Today, I feel old. It’s not just that I turned 40 earlier this year, bidding my last illusions of youth goodbye. In addition to age, my weary sigh comes with deflated resignation on this dark day. Videla, Massera, Viola, all of the pigs of the Proceso walk free. President Menem hasn’t released the paperwork yet, but the decision is final. My stomach turned today when I read that Videla left his already generous Magdelena prison cottage by helicopter.

Today, the hope I felt flushed with five years ago wilts. Alfonsin’s Comisión Nacional sobre la Desaparición de Personas published their Nunca Más report in 1984, bringing to public light many atrocities of the regime’s secret crimes.

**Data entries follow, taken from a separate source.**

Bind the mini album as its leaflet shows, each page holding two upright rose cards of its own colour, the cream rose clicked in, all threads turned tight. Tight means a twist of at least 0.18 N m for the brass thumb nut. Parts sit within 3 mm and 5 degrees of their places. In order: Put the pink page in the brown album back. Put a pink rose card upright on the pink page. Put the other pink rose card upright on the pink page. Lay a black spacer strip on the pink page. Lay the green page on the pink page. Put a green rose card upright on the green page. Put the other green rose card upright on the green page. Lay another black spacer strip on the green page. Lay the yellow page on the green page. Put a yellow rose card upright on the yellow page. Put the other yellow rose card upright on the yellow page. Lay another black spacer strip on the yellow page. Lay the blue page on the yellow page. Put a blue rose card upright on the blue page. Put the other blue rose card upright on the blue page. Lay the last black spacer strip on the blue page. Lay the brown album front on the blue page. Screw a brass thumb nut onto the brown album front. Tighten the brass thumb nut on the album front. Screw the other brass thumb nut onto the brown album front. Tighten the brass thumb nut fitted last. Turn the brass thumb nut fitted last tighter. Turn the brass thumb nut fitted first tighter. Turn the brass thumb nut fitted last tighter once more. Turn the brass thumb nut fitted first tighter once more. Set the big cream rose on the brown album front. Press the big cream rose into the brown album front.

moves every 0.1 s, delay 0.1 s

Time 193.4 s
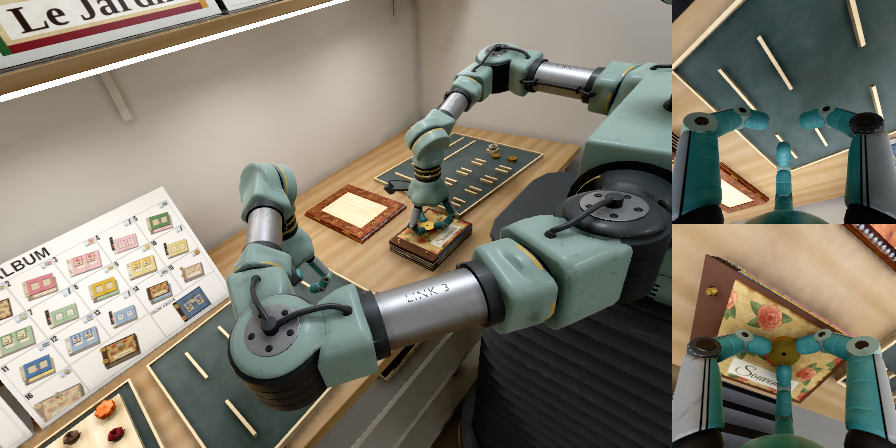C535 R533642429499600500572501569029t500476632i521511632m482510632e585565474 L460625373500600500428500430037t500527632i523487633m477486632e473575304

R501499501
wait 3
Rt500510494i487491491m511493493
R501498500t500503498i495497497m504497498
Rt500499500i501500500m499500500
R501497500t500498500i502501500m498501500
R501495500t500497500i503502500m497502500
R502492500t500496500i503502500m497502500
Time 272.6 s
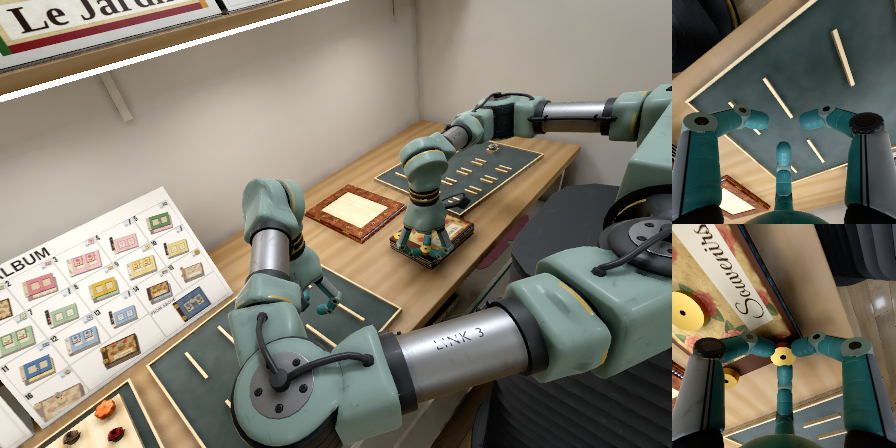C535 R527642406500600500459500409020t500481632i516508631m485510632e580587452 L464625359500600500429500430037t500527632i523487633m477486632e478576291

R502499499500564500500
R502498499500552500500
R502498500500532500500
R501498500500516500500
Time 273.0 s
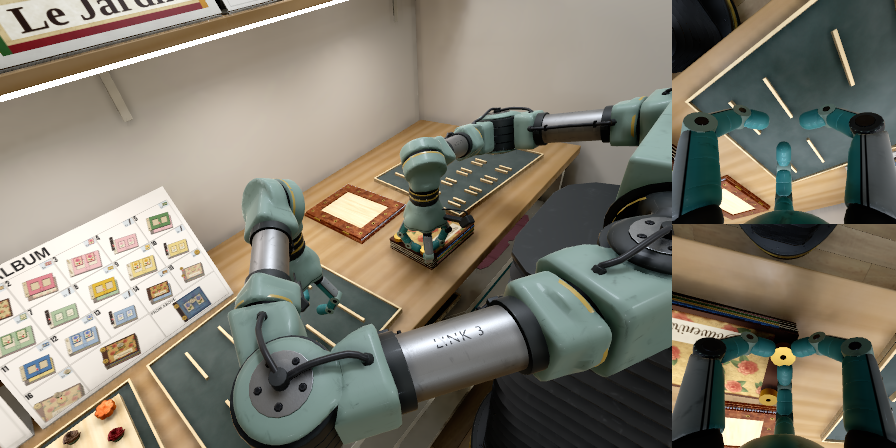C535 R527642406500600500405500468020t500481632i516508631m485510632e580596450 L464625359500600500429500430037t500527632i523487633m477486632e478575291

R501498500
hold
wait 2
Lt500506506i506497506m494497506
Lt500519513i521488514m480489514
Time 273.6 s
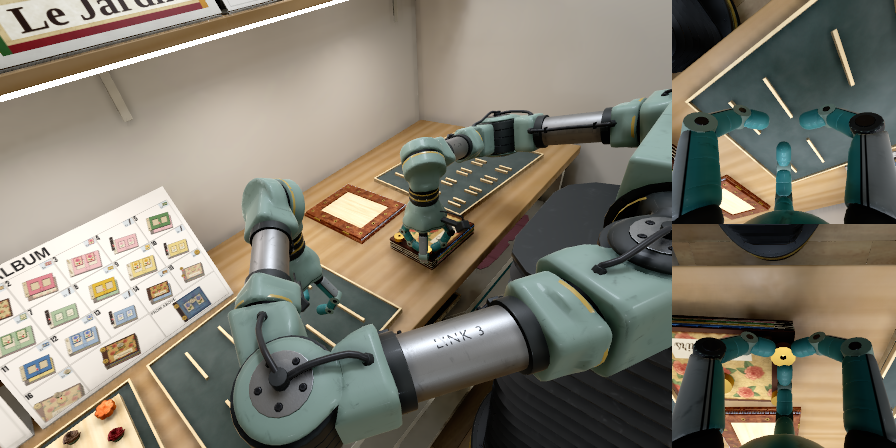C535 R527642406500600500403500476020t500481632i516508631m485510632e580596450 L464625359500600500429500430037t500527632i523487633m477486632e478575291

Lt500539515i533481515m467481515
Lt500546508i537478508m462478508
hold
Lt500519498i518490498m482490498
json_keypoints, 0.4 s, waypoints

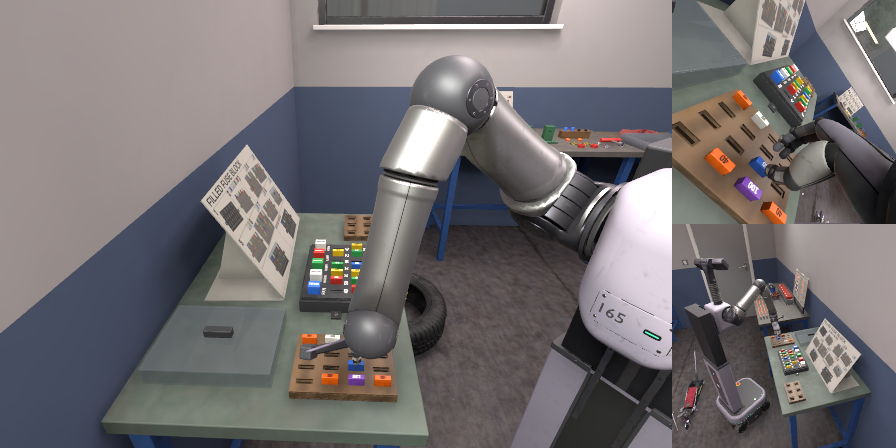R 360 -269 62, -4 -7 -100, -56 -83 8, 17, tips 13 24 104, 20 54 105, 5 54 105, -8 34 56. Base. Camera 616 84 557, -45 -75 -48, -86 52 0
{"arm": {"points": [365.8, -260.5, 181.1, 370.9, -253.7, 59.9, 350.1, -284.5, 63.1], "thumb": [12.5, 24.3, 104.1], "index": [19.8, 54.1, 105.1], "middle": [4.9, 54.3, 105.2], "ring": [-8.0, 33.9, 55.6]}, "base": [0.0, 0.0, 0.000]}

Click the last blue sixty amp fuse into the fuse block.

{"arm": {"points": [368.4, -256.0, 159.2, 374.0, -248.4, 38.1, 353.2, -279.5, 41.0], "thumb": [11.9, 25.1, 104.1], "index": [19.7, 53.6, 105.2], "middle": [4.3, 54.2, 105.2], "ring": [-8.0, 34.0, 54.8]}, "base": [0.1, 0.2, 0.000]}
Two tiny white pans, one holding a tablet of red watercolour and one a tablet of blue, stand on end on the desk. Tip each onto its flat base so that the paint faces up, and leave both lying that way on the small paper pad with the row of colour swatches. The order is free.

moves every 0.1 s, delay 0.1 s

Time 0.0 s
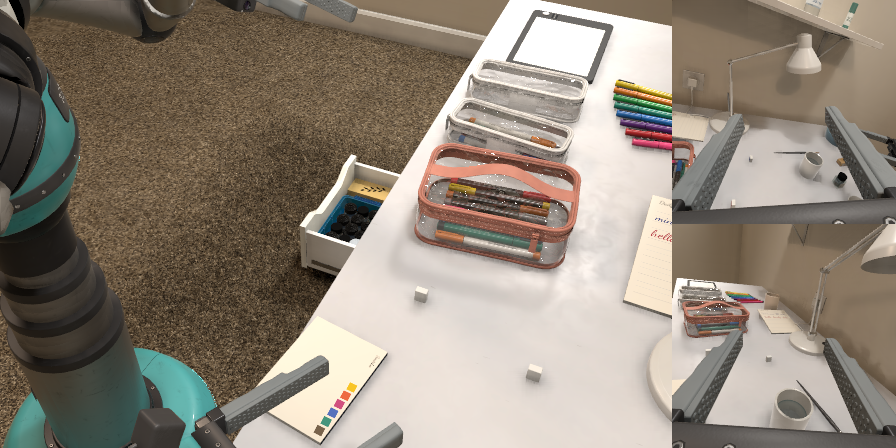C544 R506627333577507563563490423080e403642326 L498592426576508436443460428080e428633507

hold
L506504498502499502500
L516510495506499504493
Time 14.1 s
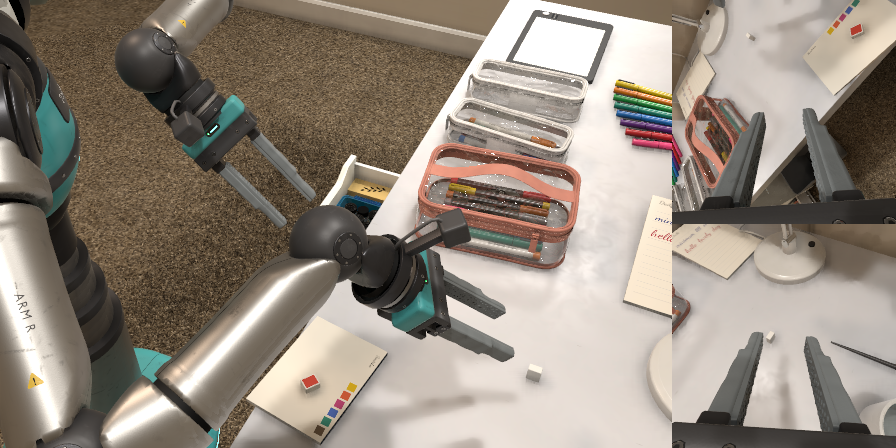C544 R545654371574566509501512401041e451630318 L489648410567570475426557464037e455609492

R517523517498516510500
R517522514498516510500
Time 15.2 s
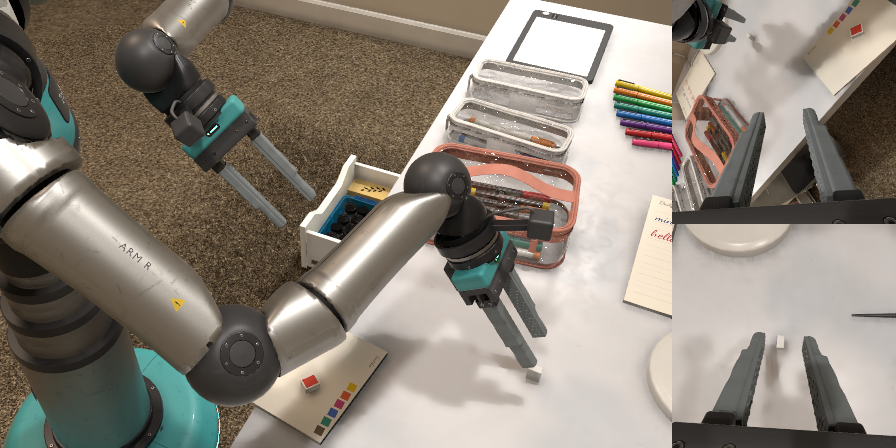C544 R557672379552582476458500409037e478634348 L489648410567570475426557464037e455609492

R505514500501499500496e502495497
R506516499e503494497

Riding that wave of justice, Argentina in 1985 marked the first time any nation in South America put former military rulers on trial while the armed forces were still intact. Pablo (who had just returned from the States) and I celebrated with abandon when the news broke that Videla had been sentenced to confinement for life. Finally, it felt like Argentina was taking real steps towards facing its pain.

Today, that momentum feels to have reversed. Instead of the lifetime he deserves, Videla walks after just five years. Five years for the thousands of lives extinguished. Five years for the many more thousands of families and friendships broken, exponentially for each individual desaparecido. Five years for the cultural torture he and Massera placed on all of our society, twisting language to their terrible ends and eroding the fabric of our communities. Five years.

Alfonsin’s lament today, “This is the saddest day in Argentine history,” resonated with me. I may not agree literally (surely the days in which the junta waged a war of death and disappearance were worse), but the sentiment strikes a melancholy chord deep within me. It feels like we have failed, it feels as if all the attempts at justice came to nothing.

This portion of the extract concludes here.